遠遠望去,倒真是金童玉女的組合,她也不得不承認,那簡直是珠聯璧合。
“不要再纏着蕭淳,給你自己留點尊嚴。”蕭燼冷然說,隨即便讓司機開車,送段歆知回蕭清塵那裡去。
蕭清塵坐在客廳里正跟手下說什麼事情,看見她回來倒是很意外,揮了揮手示意手下出去,他才快步過來,有些緊張的拉着她問:“你怎麼樣,沒事吧?”
段歆知只是搖搖頭,卻沒說話,蕭清塵上下仔細打量她一通,才無奈的嘆口氣,低聲說:“這個蕭淳怎麼還是這麼胡鬧,他是不是又爲難你了?”
“沒有。”段歆知
終於找回一點理智,擡頭望着蕭清塵淡淡一笑,臉色蒼白的說:“我這兩天有事沒來得及跟你說,跟蕭淳沒關係。都過去了,沒事了。”
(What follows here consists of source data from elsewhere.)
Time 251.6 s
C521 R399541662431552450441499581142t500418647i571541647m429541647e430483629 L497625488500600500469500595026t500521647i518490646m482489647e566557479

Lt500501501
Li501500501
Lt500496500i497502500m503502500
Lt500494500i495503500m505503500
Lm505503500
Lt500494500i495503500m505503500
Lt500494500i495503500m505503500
蕭清塵見她這樣,倒也不好再說什麼,只是點點頭,低聲道:“蕭淳明天結婚,婚前可能有點情緒失控,以後會慢慢好起來的。”
段歆知不想再說話,直接到裡面躺着,身上髒兮兮的,她也不想洗,兩天沒吃飯沒喝水,也不覺得餓了,只覺得渾身無力,想一覺睡過去。
蕭清塵以爲她是在蕭淳那裡受了委屈,想着蕭淳被bi着和伊彤結婚,也不好過,就沒有再多說什麼,人回來就好。
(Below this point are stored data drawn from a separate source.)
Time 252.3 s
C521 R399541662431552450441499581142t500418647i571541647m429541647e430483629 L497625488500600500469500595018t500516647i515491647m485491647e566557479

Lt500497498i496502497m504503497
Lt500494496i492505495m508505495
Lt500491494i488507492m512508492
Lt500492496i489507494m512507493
次日睡到半晌午的時候,段歆知才被蕭清塵喊起來,她還是覺得很累,睜開眼看看蕭清塵,就又閉上眼睛想繼續睡覺,現在,她什麼都不想面對。
“蕭淳的婚禮快開始了,我才從酒店那邊忙完過來。歆知,你現在名義上還是他大嫂,你得參加他的婚禮,不然公衆會起疑,對蕭淳對你都不好。”蕭清塵無奈的搖搖頭,拉着段歆知的胳膊將她拽起來,撥開她額前凌亂的劉海,溫和寵溺的哄勸。
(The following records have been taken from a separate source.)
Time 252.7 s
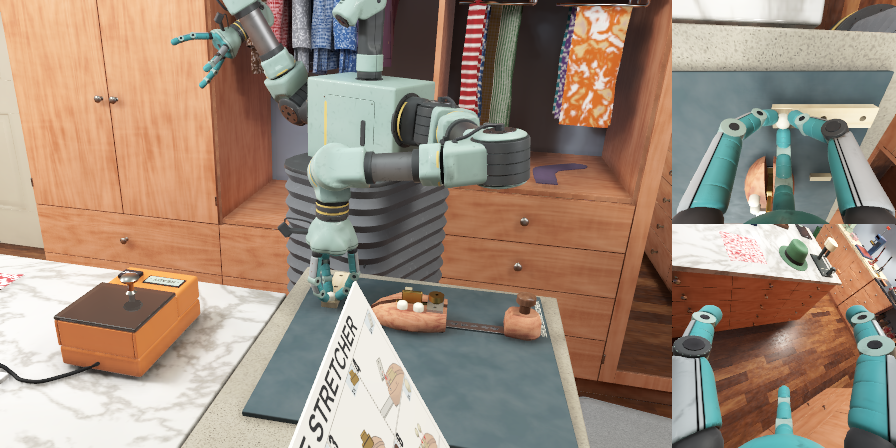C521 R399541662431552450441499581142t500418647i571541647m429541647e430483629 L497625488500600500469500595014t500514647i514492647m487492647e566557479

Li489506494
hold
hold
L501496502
段歆知呆呆的在牀上坐了一會兒,才醒過勁兒來,記起今天是蕭淳結婚的日子,他對她的玩弄折磨,終於是膩味了嗎?他們之間,是不是從此就能相安無事了?
婚禮……她輕輕擰起眉,不想去的,可是,心裡卻涌動強烈的不甘,她爲什麼要躲在這裡當縮頭烏龜?如果之前利用他的感情報仇,是她錯了欠了他,那麼,他又何嘗真心過?
把戲演的這麼淋漓盡致,將她玩弄的如此慘烈,她難道不該保持最後一點尊嚴,以蕭氏大少奶奶的身份去參加他的婚禮,還要再躲在這裡,被他嗤笑鄙夷嗎?
“好,我去。”段歆知擡起頭淺淺一笑,雙臂攀上蕭清塵的脖子,在他頰上印下輕輕一吻,語氣親暱的說:“等一下,我去衝個澡。”
蕭清塵眸色深沉的望着她,對於她驟然的大轉變,有些質疑,卻沒有說什麼,只是神色莫測的點了點頭。